GraphQL authorization and the batching tax: where the schema lies to you
Field-level authz gaps, introspection, alias and batch abuse to defeat rate limits, and nested-query DoS, with the one structural reason GraphQL keeps leaking: object checks belong on resolvers, not the gateway.
REST gives you one URL per thing, so authorization tends to sit on the route. A GraphQL endpoint is one URL for everything, and the request body decides which fields, objects, and operations you touch. That single shift relocates every authorization decision from the router down to the resolvers, and any resolver that forgot to check is a hole the gateway can’t see. Most GraphQL access-control bugs are this: the gateway authenticated you, so every resolver assumed someone else handled authorization.

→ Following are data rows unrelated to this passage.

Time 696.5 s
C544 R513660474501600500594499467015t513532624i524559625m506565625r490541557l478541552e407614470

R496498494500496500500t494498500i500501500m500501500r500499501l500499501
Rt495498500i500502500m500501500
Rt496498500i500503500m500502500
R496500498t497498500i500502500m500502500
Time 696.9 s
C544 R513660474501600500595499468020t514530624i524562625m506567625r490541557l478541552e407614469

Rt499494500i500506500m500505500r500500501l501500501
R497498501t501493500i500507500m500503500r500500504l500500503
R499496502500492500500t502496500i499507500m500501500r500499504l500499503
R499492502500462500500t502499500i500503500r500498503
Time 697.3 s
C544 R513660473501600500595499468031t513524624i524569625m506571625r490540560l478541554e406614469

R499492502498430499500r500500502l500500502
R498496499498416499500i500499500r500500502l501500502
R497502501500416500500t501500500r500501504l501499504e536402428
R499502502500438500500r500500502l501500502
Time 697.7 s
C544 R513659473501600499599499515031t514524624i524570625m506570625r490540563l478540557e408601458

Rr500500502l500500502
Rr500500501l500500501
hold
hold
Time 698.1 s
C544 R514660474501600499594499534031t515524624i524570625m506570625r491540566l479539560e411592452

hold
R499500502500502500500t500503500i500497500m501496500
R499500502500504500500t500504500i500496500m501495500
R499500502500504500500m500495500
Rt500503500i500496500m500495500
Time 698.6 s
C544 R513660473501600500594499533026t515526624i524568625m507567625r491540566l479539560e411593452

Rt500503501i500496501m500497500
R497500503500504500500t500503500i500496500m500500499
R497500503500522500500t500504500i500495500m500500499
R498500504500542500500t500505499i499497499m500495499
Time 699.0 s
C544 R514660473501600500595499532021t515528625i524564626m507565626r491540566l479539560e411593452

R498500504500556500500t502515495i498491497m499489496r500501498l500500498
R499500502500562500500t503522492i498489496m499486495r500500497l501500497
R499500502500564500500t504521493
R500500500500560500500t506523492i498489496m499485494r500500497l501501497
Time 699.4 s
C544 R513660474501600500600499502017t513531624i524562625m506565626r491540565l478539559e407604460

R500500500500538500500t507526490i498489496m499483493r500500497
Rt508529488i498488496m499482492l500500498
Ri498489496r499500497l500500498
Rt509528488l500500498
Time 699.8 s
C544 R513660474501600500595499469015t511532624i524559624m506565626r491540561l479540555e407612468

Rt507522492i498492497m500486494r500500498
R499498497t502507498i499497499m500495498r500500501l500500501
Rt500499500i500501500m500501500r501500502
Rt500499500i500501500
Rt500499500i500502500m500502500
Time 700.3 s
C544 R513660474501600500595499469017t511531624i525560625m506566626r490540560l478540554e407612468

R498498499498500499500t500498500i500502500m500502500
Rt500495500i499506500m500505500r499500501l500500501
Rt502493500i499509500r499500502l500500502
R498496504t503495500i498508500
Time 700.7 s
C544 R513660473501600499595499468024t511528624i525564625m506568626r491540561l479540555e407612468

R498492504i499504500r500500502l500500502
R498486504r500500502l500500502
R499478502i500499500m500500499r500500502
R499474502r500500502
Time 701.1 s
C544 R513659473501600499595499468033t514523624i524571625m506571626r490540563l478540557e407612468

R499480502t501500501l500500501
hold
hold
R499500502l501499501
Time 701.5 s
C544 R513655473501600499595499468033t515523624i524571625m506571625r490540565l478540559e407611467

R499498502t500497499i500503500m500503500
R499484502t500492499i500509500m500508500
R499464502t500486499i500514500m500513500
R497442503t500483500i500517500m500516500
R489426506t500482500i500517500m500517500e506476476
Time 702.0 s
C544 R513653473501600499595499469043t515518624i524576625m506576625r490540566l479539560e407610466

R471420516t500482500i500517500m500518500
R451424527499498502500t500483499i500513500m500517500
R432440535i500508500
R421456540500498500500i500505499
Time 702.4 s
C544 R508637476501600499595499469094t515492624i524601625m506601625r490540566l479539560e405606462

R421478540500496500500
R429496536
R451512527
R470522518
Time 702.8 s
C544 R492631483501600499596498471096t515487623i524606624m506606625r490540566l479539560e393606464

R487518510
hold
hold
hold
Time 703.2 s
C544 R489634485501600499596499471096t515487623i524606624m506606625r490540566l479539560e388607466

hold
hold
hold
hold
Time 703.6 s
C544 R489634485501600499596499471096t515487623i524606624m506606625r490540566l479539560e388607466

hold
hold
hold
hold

What introspection gives away
The first move is always introspection. A standard query returns the entire schema: every type, every field, every query and mutation, including the ones the UI never calls.
query {
__schema {
types { name fields { name } }
mutationType { fields { name args { name } } }
}
}That output is a map of the attack surface. The mutations the frontend never
shows you (deleteUser, setRole, impersonate, internalRefund) are right
there with their argument names. Disabling introspection in production is a
mild speed bump, not a fix; the operations still exist, and field names are
guessable or leak through error messages. Treat a disabled __schema as “they
think this is the control” and keep testing the operations directly.
Field-level authz is where it actually leaks
The high-value bug is usually not a missing top-level check; it’s a single field on an object that returns data the object-level check should have gated. You can read a record you’re allowed to see, but one nested field on it exposes something you aren’t:
query {
order(id: "1001") {
id
status
customer {
email
paymentMethods { last4 billingAddress }
}
}
}If the order resolver checks ownership but the nested customer and
paymentMethods resolvers trust that you’d never have reached them without
permission, you read another user’s payment data through an order you legitimately
hold. Each resolver is its own trust boundary. The test is methodical: for every
object you can reach, walk every nested field and check whether that field
re-derives authorization or just rides on the parent’s.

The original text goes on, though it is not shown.